Good evening all,

I have wondered for some time why pmap did not have a transducer form
analogous to map's. Today I took a shot at writing such a transducer form.
The result seems to work correctly and the implementation behaves as I
would expect a pmap transducer to behave, so I thought I would ask here
what factors I might not have considered. The exercise seemed somewhat
easy, and that usually means I've overlooked something.

My second question: while I was examining the original source, I noticed
that pmap does not actually behave how I always believed it did: I thought
that it performed its parallel computation in chunks of (+ 2
availableProcessors). Upon closer reading it seems that rather it simply
makes sure that the futures in flight stay *at least* (+ 2
availableProcessors) items ahead of consumption, and that in fact the
futures are realized in chunks of 32 due to the implementation details of
map. Was this intended?
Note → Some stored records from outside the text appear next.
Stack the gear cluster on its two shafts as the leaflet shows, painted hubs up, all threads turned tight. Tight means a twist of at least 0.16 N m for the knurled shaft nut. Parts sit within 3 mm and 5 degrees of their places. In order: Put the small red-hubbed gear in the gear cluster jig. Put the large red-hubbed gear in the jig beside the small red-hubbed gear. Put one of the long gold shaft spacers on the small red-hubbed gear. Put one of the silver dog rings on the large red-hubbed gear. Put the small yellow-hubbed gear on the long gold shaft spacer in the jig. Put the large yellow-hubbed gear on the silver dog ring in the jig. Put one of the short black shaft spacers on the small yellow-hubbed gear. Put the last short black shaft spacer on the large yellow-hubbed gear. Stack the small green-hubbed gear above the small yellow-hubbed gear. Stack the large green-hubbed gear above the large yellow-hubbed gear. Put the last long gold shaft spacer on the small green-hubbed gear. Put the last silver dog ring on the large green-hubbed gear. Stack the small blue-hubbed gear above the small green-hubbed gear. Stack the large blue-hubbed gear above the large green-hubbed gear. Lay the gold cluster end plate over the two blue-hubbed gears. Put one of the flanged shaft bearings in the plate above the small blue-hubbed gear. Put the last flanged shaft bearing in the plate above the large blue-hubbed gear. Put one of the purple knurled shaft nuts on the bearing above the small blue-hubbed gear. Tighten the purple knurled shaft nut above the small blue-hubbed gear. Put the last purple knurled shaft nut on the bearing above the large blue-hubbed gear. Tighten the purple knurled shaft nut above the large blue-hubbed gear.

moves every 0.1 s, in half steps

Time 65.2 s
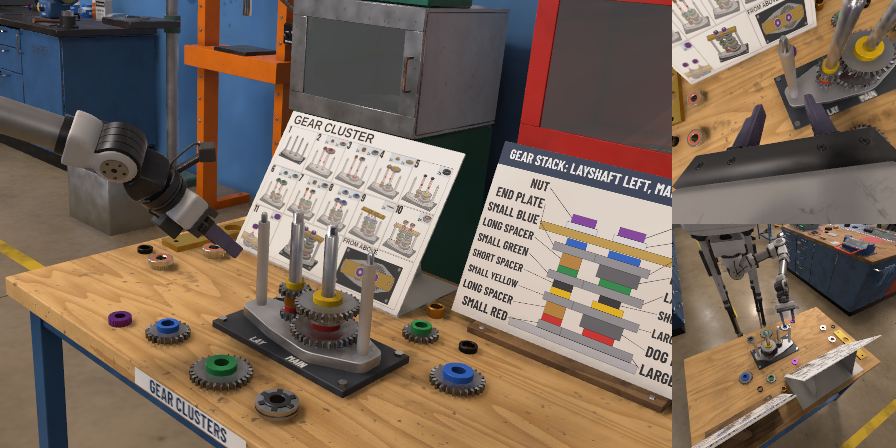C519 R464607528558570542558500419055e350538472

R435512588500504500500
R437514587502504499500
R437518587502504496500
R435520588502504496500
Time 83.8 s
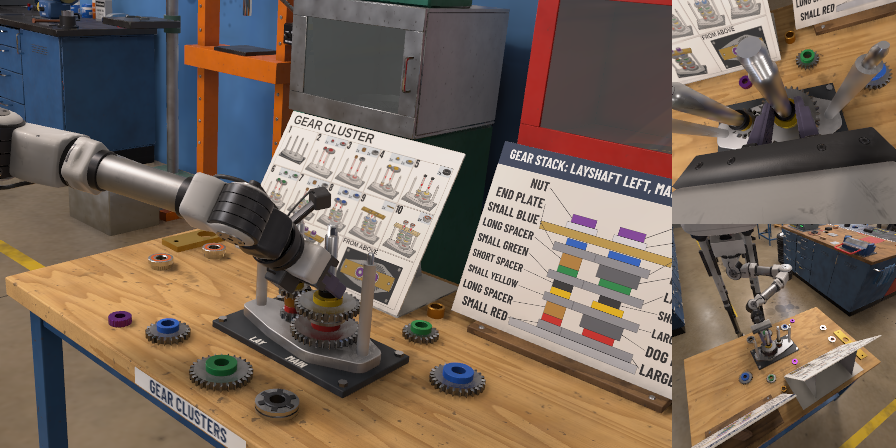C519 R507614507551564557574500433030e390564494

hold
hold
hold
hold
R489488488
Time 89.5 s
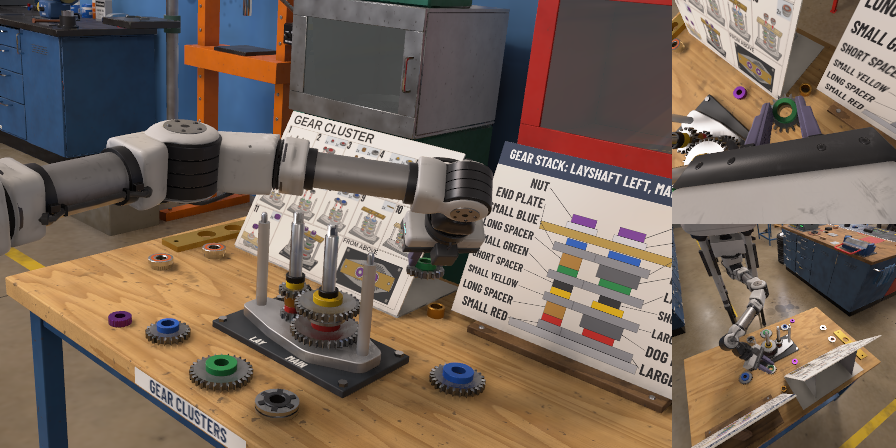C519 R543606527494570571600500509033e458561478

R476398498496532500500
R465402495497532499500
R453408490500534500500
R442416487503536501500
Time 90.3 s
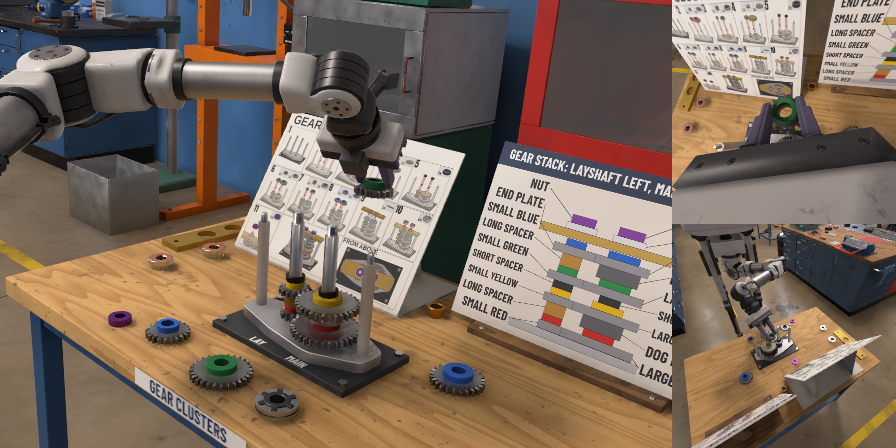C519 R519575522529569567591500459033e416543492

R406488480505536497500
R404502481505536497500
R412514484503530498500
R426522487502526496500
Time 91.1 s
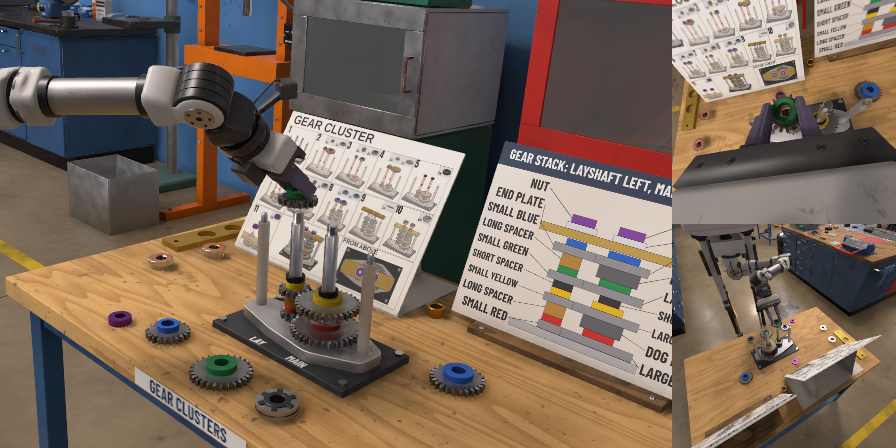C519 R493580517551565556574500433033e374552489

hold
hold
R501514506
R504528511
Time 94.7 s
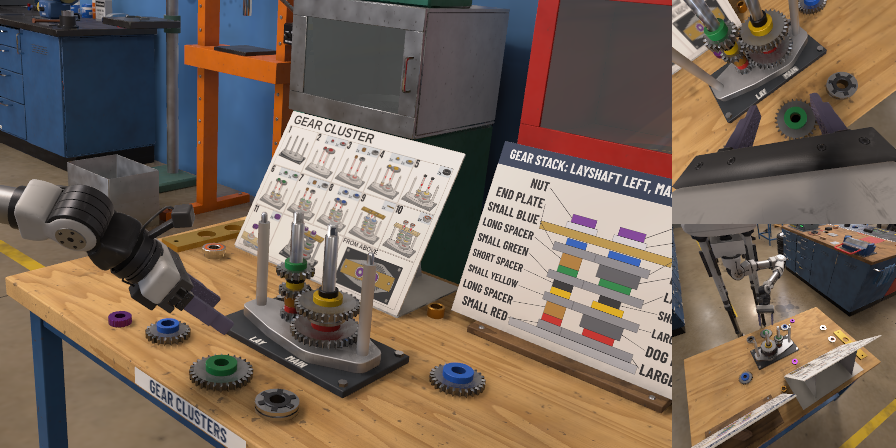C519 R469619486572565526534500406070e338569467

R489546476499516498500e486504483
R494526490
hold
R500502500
In my limited benchmarks using criterium, it seemed
that this did create (admittedly quite minor) unnecessary contention.

How might this implementation be improved, or what flaws do you think it
may have?

(defn pmap
  ([f]
   (let [n (+ 2 (.. Runtime getRuntime availableProcessors))
         xs (volatile! [])]
     (fn [rf]
       (let [handle (fn [result fut]
                      (let [snap (vswap! xs conj fut)]
                        (if (= (count snap) n)
                          (do (vreset! xs [])
                              (transduce (map deref) rf result snap))
                          (rf result))))]
         (fn ([] (rf))
           ([result]
            (if (empty? @xs)
              (rf result)
              (transduce (map deref) rf result @xs)))
           ([result input] (handle result (future (f input))))
           ([result input & inputs] (handle result (future (apply f input
inputs)))))))))
  ([f coll] (sequence (pmap f) coll))
  ([f coll & colls] (apply sequence (pmap f) coll colls)))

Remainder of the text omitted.